3. 1971 Mariner 9 (Mars orbit): Also used a bi-orthogonal code

   Mariner 9 needed a code to correct picture transmission errors.
   Error correction was necessary because a low "signal-to-noise
   ratio" (SNR), which means that it was difficult to discern the
   signal from the noise (you will get lots more practice with the
   notion of an SNR in coming weeks).

   The design and use of the craft put some constraints on the type of
   codes that could be used.  Here's the type of system we're working
   with:
   - The central computer and sequencer had an onboard memory of 512
     words (words!)
   - The command system was programmed with fewer than 100 commands
   - Data was stored on reel-to-reel tape recorder, which could store
     22.5 MB recorded at 132Kbit/s.  Playback could be done at up to
     16Kb/s.

   And to communicate:
   - Telecommunications were via dual S-band -- the S-band is part of
     the microwave band of the electromagnetic spectrum -- 10 W/20 W
     transmitters and a single receiver through the high gain
     parabolic antenna, the medium gain horn antenna, or the low gain
     omni-directional antenna.

   (http://nssdc.gsfc.nasa.gov/nmc/spacecraftDisplay.do?id=1971-051A)

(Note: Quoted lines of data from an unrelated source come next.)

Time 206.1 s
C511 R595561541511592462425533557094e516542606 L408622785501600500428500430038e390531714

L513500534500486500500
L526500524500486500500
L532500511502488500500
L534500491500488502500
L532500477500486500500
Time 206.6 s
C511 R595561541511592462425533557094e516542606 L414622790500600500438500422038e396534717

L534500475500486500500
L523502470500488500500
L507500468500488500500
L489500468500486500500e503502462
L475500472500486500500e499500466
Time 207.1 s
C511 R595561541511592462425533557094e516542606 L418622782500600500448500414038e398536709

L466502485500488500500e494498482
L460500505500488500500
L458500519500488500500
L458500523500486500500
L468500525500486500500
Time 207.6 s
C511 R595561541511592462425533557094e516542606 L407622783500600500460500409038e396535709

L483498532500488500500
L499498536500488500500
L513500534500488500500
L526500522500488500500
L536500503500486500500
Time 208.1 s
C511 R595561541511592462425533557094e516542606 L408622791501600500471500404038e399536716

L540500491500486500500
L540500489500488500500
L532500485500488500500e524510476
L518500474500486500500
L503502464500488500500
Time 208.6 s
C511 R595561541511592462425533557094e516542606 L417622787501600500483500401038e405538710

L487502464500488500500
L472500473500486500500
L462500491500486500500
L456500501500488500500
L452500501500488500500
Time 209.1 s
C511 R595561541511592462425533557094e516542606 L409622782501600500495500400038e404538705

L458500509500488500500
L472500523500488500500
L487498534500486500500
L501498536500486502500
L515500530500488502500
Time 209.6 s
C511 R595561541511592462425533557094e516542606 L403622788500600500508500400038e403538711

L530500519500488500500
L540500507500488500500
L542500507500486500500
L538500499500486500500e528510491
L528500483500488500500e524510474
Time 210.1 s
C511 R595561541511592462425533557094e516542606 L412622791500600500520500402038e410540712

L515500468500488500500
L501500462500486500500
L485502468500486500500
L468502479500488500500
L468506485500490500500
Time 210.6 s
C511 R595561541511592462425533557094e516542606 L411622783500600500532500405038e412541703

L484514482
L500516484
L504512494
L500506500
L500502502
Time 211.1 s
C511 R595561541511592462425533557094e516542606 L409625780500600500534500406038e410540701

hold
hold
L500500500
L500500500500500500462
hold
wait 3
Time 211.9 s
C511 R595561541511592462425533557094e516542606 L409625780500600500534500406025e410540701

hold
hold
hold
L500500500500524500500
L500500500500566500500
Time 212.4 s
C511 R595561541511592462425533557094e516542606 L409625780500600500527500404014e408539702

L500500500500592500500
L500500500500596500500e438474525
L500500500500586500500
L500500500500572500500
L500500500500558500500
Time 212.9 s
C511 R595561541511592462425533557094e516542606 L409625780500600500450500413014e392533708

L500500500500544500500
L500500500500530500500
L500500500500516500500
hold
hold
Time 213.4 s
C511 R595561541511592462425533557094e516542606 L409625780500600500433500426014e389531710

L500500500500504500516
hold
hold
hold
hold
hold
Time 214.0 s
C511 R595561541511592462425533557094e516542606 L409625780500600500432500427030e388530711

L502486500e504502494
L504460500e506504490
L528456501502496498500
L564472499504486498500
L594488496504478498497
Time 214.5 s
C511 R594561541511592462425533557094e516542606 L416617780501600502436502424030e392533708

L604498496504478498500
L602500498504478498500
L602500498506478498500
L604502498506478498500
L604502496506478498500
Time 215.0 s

   Coding wise: Data blocks were 6 bits long (i.e., k=6), to hold 64
   grayscale values.  The available block length was around 30, due to
   the design of the transmitter.  With n=30, they could've done a 5x
   repetition code, but a comparable rate with better error correction
   comes from the (32, 6, 16) Hadamard code:

   This code consists of the all zero codeword, the all 1 codeword,
   and then all other codewords have 16 zeros and 16 ones; the
   complement of each codeword is a codeword.

   In general, these types of codes give us (2^{k-1}, k, 2^{k-2})
   codes.

   Another factor in using this code -- which was actually used
   through the 1980s -- was the efficient decoding algorithm (it's
   essentially syndrome decoding, but with a few tricks added.  See:
   http://www.mcs.csueastbay.edu/~malek/TeX/Hadamard.pdf)

4. (1977) Voyager 1

   Voyager 1 has currently *left the solar system*.  So let's think
   more about that transmitter.  The 20W transmitter on the Voyager 1
   has to cover tens of billions of kilometers.

   We can do some fancy things to the hardware itself:
   - Direct the antenna beam to produce the same received intensity as
     an omni-directional antenna radiating ~megawatts.
   - "cryogenically-cooled low-noise amplifiers"

   But additionally: "..data coding and error-correction schemes.
   These systems can collect, detect, lock onto, and amplify a
   vanishingly small signal that reaches Earth from the spacecraft,
   and can extract data from the signal virtually without errors.”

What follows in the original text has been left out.